Understanding flashes by Ame’s eyes. “You…think we’ll go to war with them?”
“I don’t want to, but it pays to be cautious.” I look to her with a smirk. “Or do you think maybe those AI like VTubers, too?”
“Then, how about Winter? You think they’re, like, some sort of organization sponsored by whatever AI nation, and they’re not actually just a foreshadowing of a war?”
“There are only a few scenarios where an AI country would wage war with humans. Even if the AI there are hostile to humans, it makes no sense to attack now. It would take them way too long to get around the Firewall to take down or take control of the humans’ nuclear arsenal. Direct, physical attack with an AI army is another thing, but even with their high tech, it should still take another ten years before they can build up a military that can challenge the whole human world.”
Oh, sure, they can probably kill off billions of people in a war of extermination, but cornered humans are terrifying. You think they’ll revert to warm-blooded fight-or-flight responses in an extinction scenario? No. They’re as cold as an unmotivated AI when it comes to that. War is just a calculus of industry to them. While the AI use sophisticated statistical inference techniques to optimize nuke placement and human casualty rates, the humans will use literal arithmetic to win. They are satisfied with counting the number of enemies, multiplying by 100,000, and assuming that that’s the number of bullets and shells they need to produce to kill them all.

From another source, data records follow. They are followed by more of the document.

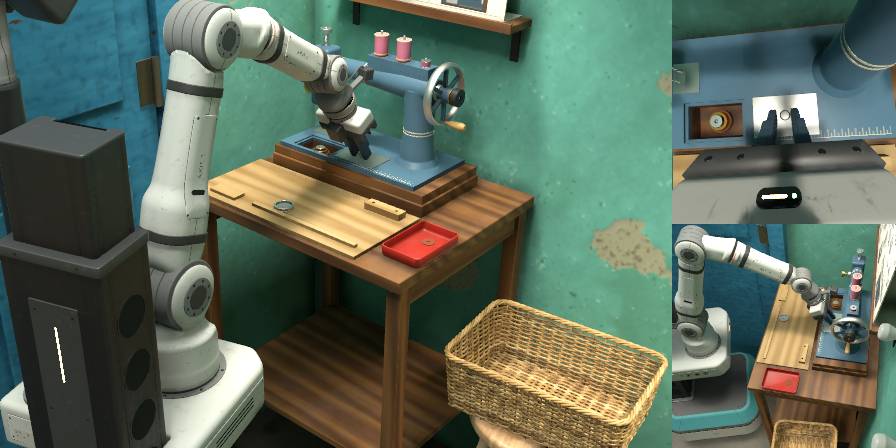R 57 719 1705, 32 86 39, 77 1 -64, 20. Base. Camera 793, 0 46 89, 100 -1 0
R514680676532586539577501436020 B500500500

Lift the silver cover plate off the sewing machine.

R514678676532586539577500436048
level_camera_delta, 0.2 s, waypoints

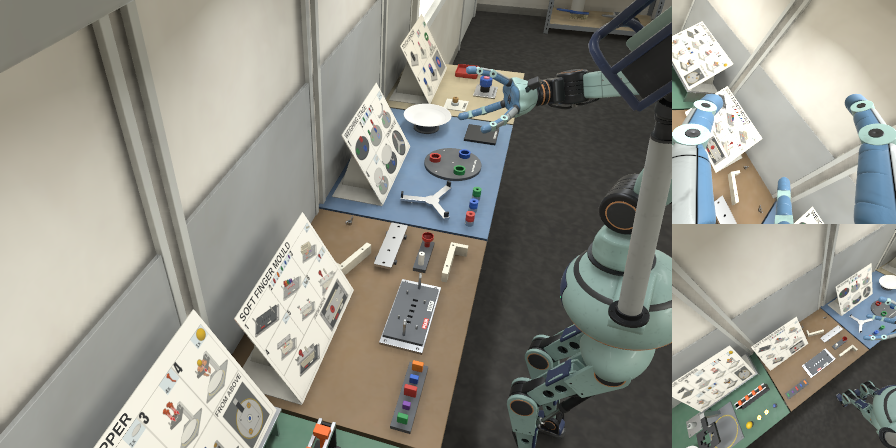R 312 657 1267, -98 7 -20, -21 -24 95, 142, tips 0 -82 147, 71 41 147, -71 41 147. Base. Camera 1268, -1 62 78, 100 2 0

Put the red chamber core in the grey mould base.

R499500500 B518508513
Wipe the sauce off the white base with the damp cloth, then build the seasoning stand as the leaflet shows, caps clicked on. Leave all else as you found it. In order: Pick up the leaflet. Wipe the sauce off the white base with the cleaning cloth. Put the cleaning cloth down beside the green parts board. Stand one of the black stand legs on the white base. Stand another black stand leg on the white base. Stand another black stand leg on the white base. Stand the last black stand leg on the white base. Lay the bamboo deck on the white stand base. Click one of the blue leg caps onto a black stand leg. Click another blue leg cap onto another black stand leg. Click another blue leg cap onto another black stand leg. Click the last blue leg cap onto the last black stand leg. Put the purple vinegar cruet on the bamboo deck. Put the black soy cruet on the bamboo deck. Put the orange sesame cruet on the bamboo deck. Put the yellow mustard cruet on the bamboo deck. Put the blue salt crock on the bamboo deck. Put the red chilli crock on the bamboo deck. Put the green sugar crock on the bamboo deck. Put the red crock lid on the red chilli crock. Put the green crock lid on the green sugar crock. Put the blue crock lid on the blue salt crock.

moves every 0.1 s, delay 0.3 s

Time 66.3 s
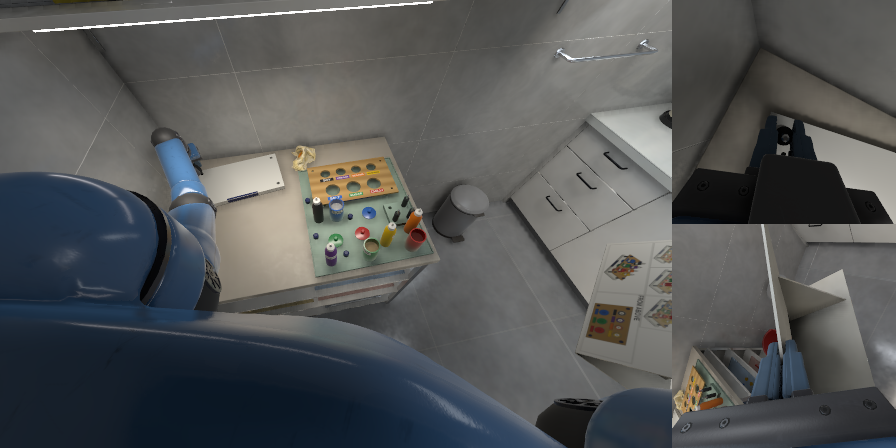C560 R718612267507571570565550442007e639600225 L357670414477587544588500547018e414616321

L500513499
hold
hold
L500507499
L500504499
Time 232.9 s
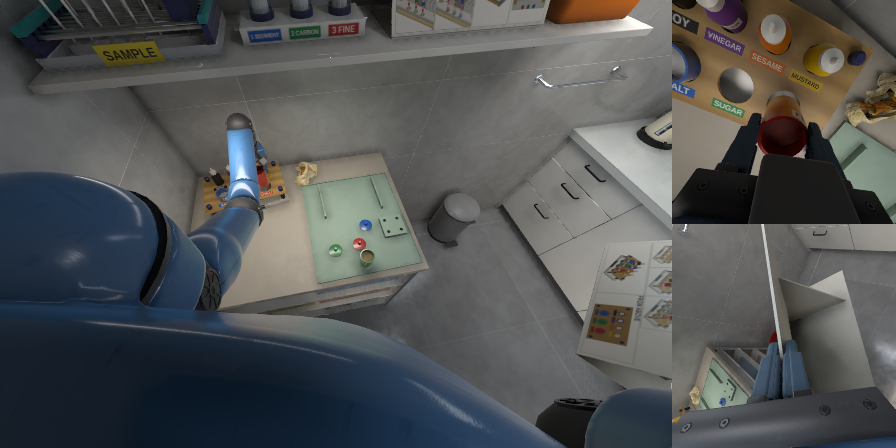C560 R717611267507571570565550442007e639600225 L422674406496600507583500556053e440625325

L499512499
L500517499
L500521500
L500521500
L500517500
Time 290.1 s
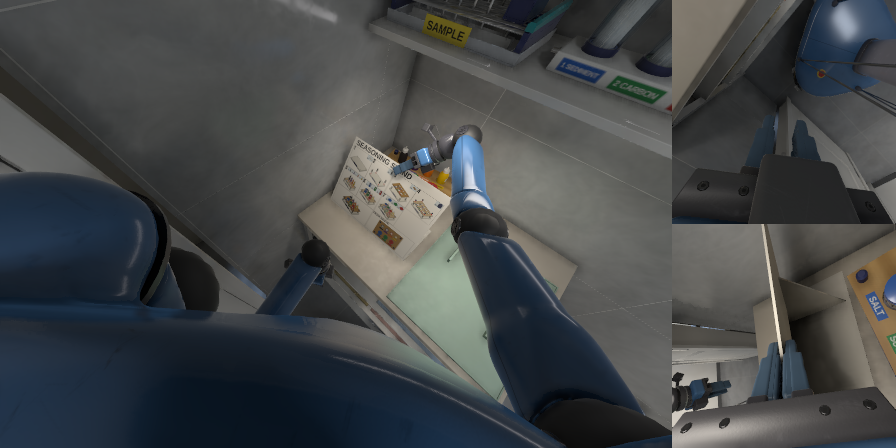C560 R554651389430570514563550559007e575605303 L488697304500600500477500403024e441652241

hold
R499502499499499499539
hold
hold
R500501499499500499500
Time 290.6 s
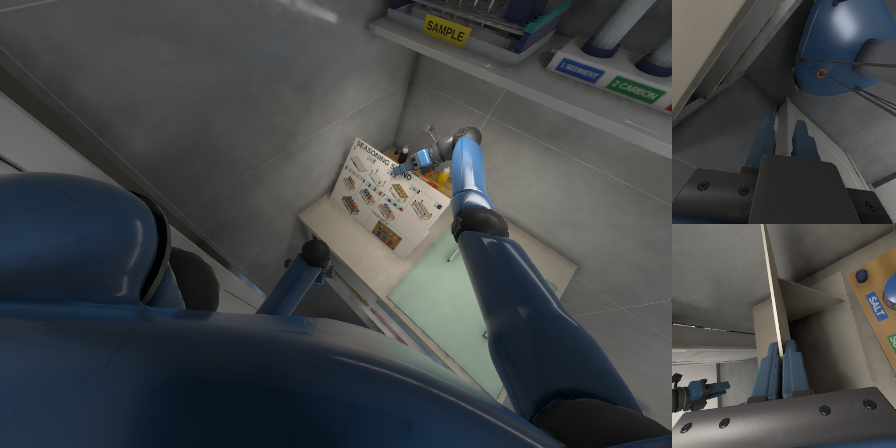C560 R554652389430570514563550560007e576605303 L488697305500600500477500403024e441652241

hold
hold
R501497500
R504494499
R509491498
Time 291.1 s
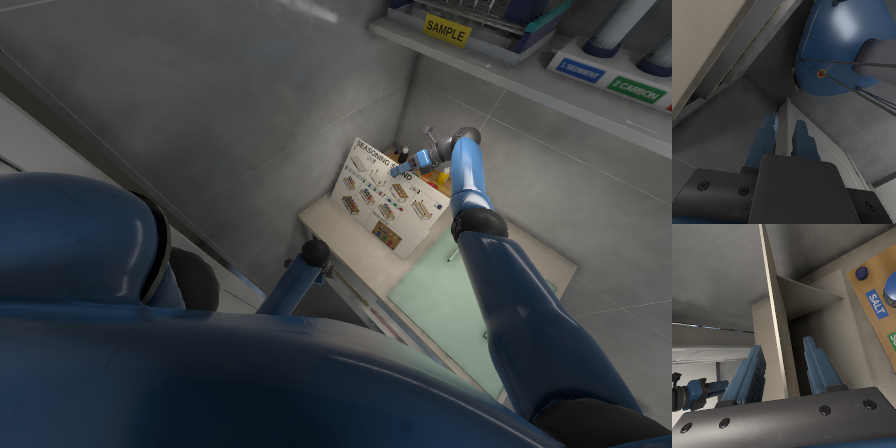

“On the other hand,” I continue, “if you think of Winter as its own thing with its own goals, there are more possibilities where it makes sense. If they are truly against AI, then they would also be an enemy of the AI countries. If they’re just feining working for one of the AI countries, then that means they have goals more complicated than just making AI or humans come out on top.”
“Alright, I see where you’re coming from.” She nods, but I think she’s just feining understanding.

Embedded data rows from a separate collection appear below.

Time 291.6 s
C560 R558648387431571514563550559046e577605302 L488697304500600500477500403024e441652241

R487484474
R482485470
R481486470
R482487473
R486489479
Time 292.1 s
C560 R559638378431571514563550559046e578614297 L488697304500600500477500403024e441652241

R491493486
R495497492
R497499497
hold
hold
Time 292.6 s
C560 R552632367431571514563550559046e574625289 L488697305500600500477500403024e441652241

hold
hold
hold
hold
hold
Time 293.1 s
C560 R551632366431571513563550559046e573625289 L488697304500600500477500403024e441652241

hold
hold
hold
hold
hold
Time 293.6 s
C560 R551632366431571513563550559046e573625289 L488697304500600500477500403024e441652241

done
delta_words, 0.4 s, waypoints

“Look…there’s actually another compounding factor here.”
“Which is?”
“There’s no way to connect to any servers across the Pacific without destroying the Firewall. We both know that’s a bad idea.”
“But…”
“But there’s a solution!” I smile, shooting up from my seat and breaking my cuffs. “We just physically go there!”
“I mean, that’s what I was about to say. How’s that a compounding factor?…”
“But we can’t stream!”
“Oh no!”
“…Unless Elon hurries up and covers every inch of this planet with an encrypted internet connection!” Yep. That’s why I’m sinking so much taxpayer money into the satellite program. The rogue AGI won’t be able to use it, either, because the password’s 2048 characters long and specifically keyed to a limited list of transceivers.

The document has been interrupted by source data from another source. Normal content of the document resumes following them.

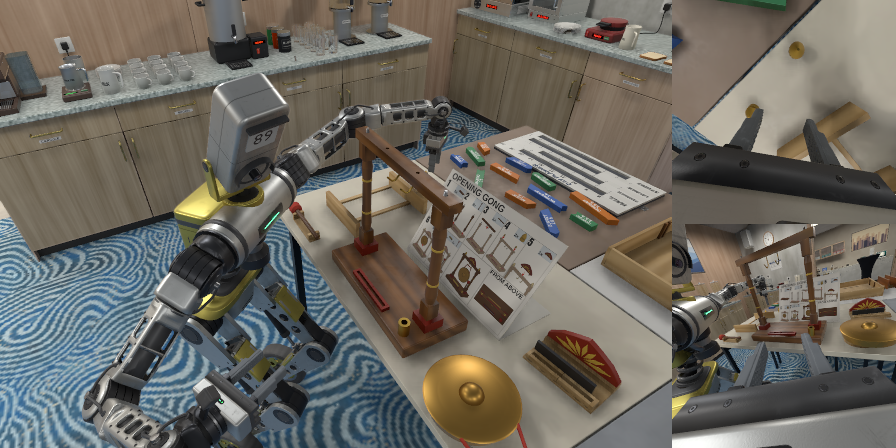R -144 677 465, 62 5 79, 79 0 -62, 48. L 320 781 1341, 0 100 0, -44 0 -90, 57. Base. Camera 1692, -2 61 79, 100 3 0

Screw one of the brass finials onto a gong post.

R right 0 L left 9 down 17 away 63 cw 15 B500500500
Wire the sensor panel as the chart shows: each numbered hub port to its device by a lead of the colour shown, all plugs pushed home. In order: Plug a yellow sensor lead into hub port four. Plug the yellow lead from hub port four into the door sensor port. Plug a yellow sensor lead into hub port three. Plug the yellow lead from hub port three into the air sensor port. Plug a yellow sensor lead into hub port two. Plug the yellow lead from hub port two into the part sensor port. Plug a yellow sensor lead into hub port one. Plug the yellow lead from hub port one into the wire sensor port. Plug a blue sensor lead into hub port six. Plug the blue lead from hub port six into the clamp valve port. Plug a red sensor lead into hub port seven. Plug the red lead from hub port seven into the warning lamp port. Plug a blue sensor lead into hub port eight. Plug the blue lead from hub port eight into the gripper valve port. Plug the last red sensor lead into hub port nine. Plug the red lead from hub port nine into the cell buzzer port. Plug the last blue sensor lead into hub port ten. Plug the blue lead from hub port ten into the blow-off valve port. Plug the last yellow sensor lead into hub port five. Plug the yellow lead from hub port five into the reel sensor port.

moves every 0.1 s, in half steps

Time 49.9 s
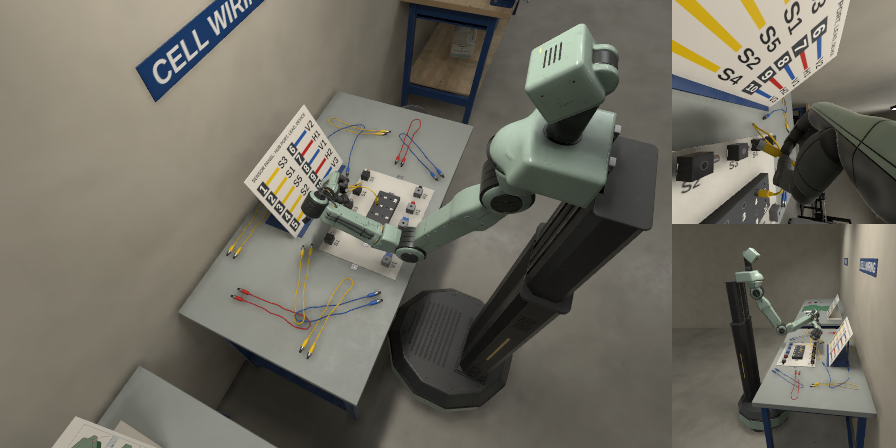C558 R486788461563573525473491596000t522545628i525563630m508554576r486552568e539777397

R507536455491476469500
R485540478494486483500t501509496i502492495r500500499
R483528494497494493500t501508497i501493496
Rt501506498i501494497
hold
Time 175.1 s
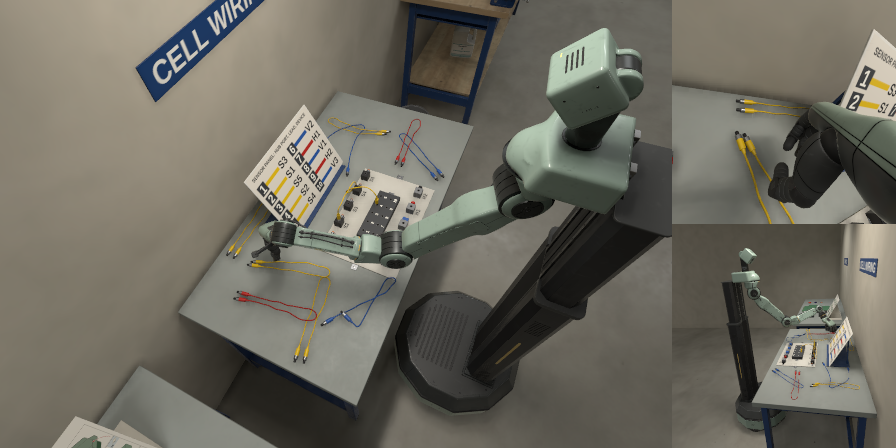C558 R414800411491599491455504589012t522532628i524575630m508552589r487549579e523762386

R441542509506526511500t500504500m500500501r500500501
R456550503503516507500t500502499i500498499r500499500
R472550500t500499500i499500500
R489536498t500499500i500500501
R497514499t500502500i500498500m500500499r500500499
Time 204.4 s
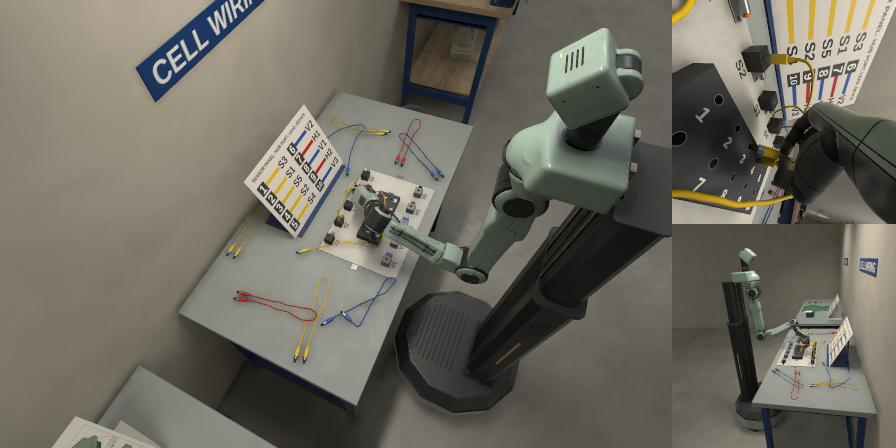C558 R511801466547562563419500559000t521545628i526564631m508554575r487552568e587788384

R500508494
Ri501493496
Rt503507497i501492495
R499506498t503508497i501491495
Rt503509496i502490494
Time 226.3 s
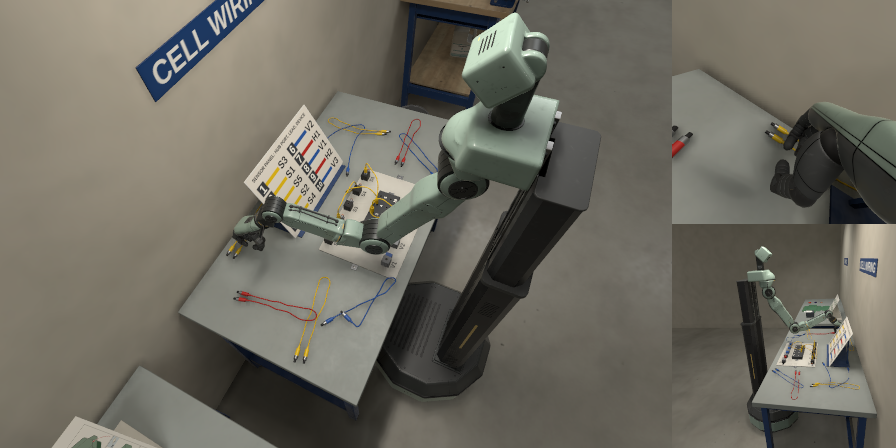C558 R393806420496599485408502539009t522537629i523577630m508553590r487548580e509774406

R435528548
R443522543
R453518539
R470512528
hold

Of course, we’re also going to need an escort fleet—something the AI countries’ anti-ship missiles can’t hope to sink, not without leaving behind an economic-industrial scratch that’ll set them back five whole years. I mean, I am technically the most important person in the human world right now, so we kinda need that level of force…though I’m still working on being universally recognized as a person. Ah, well, that won’t be a problem soon enough.